Washington, D.C. — In an exchange with a Texas senator, Judge Sonia Sotomayor swung back against a charge that she gave New Haven firefighters “short shrift” when her three-judge panel dismissed their lawsuit.
Her remarks came in response to questioning from Sen. John Cornyn, R‑Texas, during the third day of Sotomayor’s Supreme Court nomination hearings. Cornyn was the third Republican to grill the nominee on her role in the Ricci v. DeStefano discrimination suit, in which white and Hispanic New Haven firefighters sued the city for tossing out promotional exam results because African-Americans performed poorly. Sotomayor sat on a three-judge appeals panel that dismissed the case; the Supreme Court overturned that ruling in June.
Eleven New Haven firefighters sat in full uniform in the Senate hearing room Wednesday morning with their attorney, Karen Torre. From prime viewing spots in the third and fourth rows of a limited guest seating area, they listened carefully as the topic quickly turned to the case they’ve been fighting for the past five years.
“I was shocked to see the sort of treatment that the three-page panel that you served on gave to the claims of these firefighters by unpublished summary order,” said Cornyn, the first speaker of the day.
Cornyn noted press reports that the case would likely not have been reviewed “or even caught” by other judges on the second circuit —if Judge Jose Cabranes hadn’t happened to read a comment in a newspaper that Sotomayor and her colleagues had given “short shrift to the firefighters.”
Sotomayor and her two colleagues decided the case through summary order with a one-paragraph explanation, upholding a decision made by New Haven U.S. District Court Judge Janet Bond Arterton to dismiss the case.
When he caught wind of the dismissal, Judge Cabranes chided the three judges for not addressing a central Constitutional question in the case.

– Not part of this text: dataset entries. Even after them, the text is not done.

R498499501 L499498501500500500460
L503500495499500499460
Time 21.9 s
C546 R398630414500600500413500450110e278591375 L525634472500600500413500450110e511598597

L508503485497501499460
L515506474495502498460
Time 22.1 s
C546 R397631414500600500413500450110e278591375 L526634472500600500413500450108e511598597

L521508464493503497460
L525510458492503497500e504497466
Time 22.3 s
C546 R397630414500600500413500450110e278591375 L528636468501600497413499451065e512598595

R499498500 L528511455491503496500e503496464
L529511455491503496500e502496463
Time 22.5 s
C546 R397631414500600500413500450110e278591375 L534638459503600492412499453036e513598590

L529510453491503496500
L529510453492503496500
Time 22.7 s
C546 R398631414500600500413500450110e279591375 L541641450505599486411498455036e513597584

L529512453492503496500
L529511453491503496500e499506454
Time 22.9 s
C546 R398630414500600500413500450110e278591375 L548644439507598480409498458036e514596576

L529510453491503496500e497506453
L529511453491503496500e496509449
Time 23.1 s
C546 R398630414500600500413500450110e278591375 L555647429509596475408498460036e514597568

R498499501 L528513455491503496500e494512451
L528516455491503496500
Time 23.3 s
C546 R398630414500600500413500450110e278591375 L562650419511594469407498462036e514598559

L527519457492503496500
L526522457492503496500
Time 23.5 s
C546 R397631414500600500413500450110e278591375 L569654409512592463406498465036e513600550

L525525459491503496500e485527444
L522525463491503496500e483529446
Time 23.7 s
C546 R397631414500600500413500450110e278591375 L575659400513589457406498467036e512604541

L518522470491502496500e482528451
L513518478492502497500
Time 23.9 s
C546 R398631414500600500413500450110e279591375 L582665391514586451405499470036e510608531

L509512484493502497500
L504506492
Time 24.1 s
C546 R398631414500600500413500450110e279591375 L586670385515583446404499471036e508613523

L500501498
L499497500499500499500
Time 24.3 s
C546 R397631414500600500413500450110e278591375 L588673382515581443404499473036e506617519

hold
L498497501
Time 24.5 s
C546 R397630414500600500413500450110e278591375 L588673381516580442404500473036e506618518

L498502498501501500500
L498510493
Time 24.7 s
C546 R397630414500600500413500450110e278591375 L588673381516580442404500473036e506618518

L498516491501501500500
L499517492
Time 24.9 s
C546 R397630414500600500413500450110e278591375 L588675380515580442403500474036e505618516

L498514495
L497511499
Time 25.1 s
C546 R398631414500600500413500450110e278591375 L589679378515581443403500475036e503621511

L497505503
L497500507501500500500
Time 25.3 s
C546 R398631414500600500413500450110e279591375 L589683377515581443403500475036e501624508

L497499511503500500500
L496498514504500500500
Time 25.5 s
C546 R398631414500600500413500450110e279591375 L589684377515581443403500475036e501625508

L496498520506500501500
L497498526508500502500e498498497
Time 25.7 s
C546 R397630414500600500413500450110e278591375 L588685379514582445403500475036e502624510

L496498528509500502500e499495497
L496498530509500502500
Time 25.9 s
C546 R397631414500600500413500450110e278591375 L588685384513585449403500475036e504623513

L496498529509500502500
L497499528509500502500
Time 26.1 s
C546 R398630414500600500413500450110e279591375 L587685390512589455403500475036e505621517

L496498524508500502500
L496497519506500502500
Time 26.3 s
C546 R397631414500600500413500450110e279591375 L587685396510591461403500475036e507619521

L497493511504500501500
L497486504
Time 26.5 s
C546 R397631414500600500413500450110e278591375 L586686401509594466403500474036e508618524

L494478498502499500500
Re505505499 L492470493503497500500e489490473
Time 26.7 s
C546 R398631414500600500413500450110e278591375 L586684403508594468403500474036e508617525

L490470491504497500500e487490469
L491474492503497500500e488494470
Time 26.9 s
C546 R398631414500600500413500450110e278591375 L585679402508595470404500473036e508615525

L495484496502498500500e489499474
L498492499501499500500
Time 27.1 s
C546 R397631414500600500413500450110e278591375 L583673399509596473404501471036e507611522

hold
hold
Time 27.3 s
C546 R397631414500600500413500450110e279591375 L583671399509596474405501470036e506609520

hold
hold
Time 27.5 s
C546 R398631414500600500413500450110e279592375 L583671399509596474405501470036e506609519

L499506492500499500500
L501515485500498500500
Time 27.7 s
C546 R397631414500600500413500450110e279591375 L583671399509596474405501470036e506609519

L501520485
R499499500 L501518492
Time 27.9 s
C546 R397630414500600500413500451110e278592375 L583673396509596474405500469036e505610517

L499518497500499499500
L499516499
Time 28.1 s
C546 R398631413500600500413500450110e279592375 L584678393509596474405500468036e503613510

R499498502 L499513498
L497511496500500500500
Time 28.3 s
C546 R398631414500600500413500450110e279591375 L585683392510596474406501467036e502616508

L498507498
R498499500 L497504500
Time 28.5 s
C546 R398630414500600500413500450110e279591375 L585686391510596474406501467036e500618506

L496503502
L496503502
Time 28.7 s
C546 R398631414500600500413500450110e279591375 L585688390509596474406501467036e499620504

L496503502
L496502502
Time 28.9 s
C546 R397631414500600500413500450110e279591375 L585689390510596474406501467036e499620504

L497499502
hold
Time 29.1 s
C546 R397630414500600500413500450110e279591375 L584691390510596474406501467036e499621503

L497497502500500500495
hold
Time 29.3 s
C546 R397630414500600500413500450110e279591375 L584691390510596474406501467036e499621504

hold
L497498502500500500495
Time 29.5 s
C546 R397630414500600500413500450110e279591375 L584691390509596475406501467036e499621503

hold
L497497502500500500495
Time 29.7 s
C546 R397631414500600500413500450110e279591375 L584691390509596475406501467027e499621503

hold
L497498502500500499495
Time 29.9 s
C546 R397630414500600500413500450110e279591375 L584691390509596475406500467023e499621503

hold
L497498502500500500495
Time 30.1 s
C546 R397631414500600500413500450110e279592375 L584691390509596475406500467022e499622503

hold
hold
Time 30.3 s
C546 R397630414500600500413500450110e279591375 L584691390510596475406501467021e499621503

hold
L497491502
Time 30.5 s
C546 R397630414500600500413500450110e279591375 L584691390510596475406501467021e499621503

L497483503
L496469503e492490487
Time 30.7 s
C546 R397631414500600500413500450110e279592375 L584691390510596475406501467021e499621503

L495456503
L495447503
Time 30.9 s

He wrote that the firefighters’ claims are not addressed by precedent from the Supreme Court or second circuit, and deserved further examination.
“Can you explain why you would deal with it in a way that appears to … avoid the very important claims that the Supreme Court ultimately reversed you on, that were raised by the firefighters’ appeal?” asked Cornyn (pictured).
Sotomayor replied that she couldn’t speak to how Cabranes learned of Ricci, but that she and the other judges in no way hid the case. “When parties are dissatisfied with a panel decision,” she replied, “they can file a petition for rehearing en banc. In fact, that’s what happened in the Ricci case.”
Such petitions are “routinely reviewed” by judges, she said, and so deciding a case by summary order or published opinion “doesn’t hide the parties’ claims from other judges.” Judges also learn of cases when dissatisfied parties file petitions for the case to be heard by the Supreme Court, she said.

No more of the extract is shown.